The U.S. shale patch looks a lot different today than it did when horizontal drilling and fracking advances first unlocked tight oil and gas.

Droves of privately held independents were among the early pioneers in unconventional resource plays like the Eagle Ford, the Bakken and, more recently, the Permian.

As these basins matured over time, it’s become more difficult for the small players to compete with the scale and engineering prowess of the majors and super-independents.

As a result, there are fewer small independents out there. The most successful private players with attractive assets have been acquired and integrated into larger E&Ps.

Many of the less fortunate wildcatters restructured or liquidated their assets through bankruptcy during periods of low commodity prices like the 2014 global oil glut, the Saudi Arabia-Russia price war and the COVID-19 pandemic.

Emerging from the pandemic, the survivors of the great shale reckoning have worked to attract capital back into the sector by spending within their means and pushing oodles of cash back to shareholders.

Bernstein, Matthew_Rystad Energy
Matthew Bernstein, senior shale analyst, Rystad Energy. (Source: Rystad)

Matthew Bernstein, senior shale analyst at Rystad Energy, colloquially refers to this period of capital discipline by the shale industry as “Shale 3.0”—a period in contrast to the early innovations of the fracking industry and the drill-at-any-cost boom the sector saw in the years that followed.
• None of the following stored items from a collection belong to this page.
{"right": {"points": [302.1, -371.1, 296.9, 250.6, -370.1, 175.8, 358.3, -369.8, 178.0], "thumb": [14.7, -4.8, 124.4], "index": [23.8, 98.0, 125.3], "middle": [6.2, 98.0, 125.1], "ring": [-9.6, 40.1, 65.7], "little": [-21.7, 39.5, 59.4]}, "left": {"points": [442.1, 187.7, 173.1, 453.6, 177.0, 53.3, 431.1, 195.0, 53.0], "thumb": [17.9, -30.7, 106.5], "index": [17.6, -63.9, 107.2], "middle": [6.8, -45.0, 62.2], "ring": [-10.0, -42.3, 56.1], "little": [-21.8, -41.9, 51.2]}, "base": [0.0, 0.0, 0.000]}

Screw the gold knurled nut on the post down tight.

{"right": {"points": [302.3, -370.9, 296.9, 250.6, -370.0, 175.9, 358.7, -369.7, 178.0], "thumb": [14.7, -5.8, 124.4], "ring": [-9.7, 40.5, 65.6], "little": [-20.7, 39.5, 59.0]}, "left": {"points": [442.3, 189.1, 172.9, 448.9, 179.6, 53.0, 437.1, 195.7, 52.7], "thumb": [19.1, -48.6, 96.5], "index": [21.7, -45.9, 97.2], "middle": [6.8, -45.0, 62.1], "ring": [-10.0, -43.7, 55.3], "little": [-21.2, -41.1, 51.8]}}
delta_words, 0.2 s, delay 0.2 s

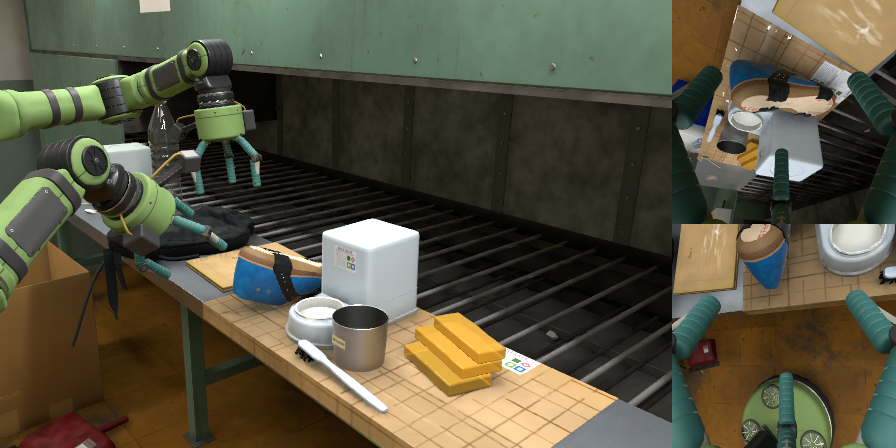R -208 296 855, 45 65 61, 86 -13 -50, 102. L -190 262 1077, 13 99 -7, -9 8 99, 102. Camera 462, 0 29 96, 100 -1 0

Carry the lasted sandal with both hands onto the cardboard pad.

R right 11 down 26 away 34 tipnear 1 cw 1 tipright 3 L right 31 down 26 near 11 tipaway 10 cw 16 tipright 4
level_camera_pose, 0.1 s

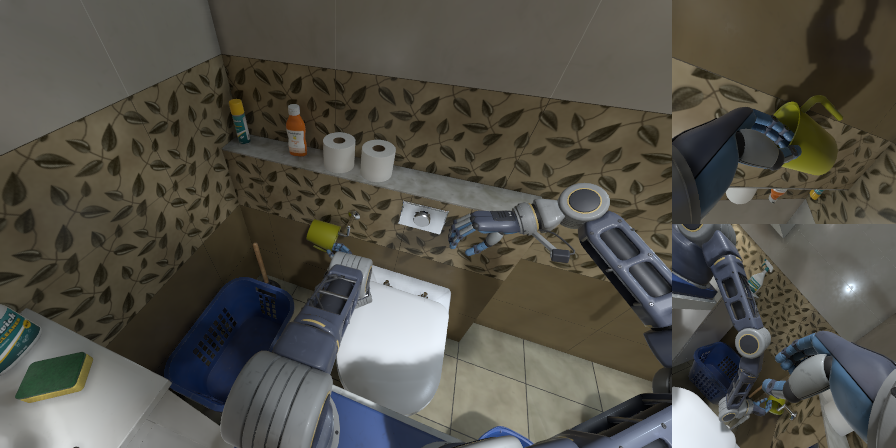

Bernstein said U.S. shale could be entering a fourth era defined by the largest players absorbing even larger swathes of tight oil inventory into their portfolios.

Experts expect the deluge of shale M&A to continue in 2024. With fewer attractive private E&Ps left to buy, Bernstein thinks the market could see more mergers between public players in the future.

“There’s certainly a tacit understanding moving forward for the next 10, 20, 30 years that the industry has a lifetime, both geological- and demand-wise,” Bernstein said. “And it’s really about being in the driver’s seat to be a competitive force in the long term.”